1
votes

I want to prevent the database from storing any values bigger than 20 into a table.

CREATE OR REPLACE TRIGGER Dont_Allow
AFTER INSERT ON Cities
FOR EACH ROW

WHEN (new.IDCity > 20)

BEGIN
   dbms_output.put_line('  Failed to insert ' || :new.IDCity);
   delete from orase where IDCity=:new.IDCity;
END;

While this does work in terms of not actually adding anything with an ID > 20, every time the trigger tries to do its magic, this shows up:

ORA-04091: table SYSTEM.ORASE is mutating, trigger/function may not see it
ORA-06512: at "SYSTEM.DONT_ALLOW", line 6
ORA-04088: error during execution of trigger 'SYSTEM.DONT_ALLOW'

What's a proper way of doing what I want?


EDIT:

I've decided to use a trigger for this:

After a new row is inserted into Employees, a trigger checks the new guy's salary and if it's above 21 units / hour, it takes 5% off management's bonus. Lame, but hey - I'm using a trigger to solve a problem I don't have: the outcome won't be pretty.
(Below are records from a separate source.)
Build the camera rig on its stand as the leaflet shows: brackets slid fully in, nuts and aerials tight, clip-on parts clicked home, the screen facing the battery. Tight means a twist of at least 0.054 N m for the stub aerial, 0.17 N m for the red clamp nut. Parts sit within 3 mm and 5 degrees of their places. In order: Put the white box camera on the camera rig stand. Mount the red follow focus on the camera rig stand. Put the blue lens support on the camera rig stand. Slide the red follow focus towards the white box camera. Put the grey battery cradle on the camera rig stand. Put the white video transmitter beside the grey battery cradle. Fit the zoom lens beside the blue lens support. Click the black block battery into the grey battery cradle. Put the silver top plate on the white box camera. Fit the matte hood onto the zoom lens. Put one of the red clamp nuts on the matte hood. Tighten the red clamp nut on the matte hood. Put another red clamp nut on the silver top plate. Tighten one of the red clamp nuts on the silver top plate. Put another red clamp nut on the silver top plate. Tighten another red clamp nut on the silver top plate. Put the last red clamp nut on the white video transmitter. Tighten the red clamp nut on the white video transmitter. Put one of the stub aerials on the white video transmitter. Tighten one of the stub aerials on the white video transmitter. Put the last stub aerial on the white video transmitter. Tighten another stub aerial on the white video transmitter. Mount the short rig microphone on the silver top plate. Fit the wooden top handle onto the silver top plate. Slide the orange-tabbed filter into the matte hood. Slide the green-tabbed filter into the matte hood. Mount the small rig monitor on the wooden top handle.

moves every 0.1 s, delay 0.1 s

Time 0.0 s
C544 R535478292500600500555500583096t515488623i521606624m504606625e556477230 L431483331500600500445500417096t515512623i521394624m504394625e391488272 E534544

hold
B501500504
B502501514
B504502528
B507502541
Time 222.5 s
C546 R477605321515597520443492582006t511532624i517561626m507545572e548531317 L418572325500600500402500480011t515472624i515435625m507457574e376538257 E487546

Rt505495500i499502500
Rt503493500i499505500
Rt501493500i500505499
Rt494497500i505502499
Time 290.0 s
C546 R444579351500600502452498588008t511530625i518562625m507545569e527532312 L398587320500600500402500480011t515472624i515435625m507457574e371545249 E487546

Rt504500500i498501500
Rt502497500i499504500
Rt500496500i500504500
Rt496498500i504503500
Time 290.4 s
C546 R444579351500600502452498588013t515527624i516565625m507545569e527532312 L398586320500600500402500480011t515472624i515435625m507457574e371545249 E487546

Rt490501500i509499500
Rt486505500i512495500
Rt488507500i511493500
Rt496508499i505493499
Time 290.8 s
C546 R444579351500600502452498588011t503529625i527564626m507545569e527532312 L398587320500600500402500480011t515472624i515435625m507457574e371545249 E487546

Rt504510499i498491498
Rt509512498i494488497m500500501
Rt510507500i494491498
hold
CREATE OR REPLACE TRIGGER Bite_Bonus
AFTER INSERT ON Employees
FOR EACH ROW

WHEN (new.HourSalary > 20)

BEGIN
   update Management set Bonus = Bonus - 5/100 * Bonus;
END;
3
Shouldn't you be using a BEFORE update trigger for this, and raising an exception if the id is invalid? - Mat
See my answer for a proper solution for this. IF, however you do use a trigger, then AFTER is definitely wrong. You need a BEFORE INSERT or BEFORE UPDATE trigger there, and, as Mat said, raise an exception if necessary. - TC1
@Mat is there a NOP for oracle? how can I abort the statements from being executed from within the trigger? - Buffalo
@Buffalo: what is a NOP? - Mat
@Mat NO-OPERATION. If a condition is met inside my BEFORE INSERT trigger (new.IDCity > 20), I want to abort the insert. - Buffalo

3 Answers

9
votes

You shouldn't be using a TRIGGER for that, you should be using a CHECK, like CONSTRAINT city_id_below_20 CHECK (IDCity < 20). You can use ALTER TABLE ADD CONSTRAINT to put it on an existing table.

5
votes

As TC1 indicated, the proper way to enforce this sort of requirement is to use a constraint.

If you are forced to use the inferior approach because this is a school assignment, you most likely want to raise an exception in your trigger

CREATE OR REPLACE TRIGGER Dont_Allow
  BEFORE INSERT OR UPDATE ON Cities
  FOR EACH ROW
  WHEN (new.IDCity > 20)
BEGIN
  RAISE_APPLICATION_ERROR( -20001, 'IDCity cannot exceed 20 so rejecting invalid value: ' || :new.IDCity );
END;
4
votes

If you need to use a trigger for this, make it a BEFORE INSERT trigger, not an AFTER INSERT - you don't want that insert to happen at all. Trying to "undo" it after the fact is not a good approach.

To abort the insert, all you need to do is raise an exception within that trigger. Probably the best thing for this is to raise an application error.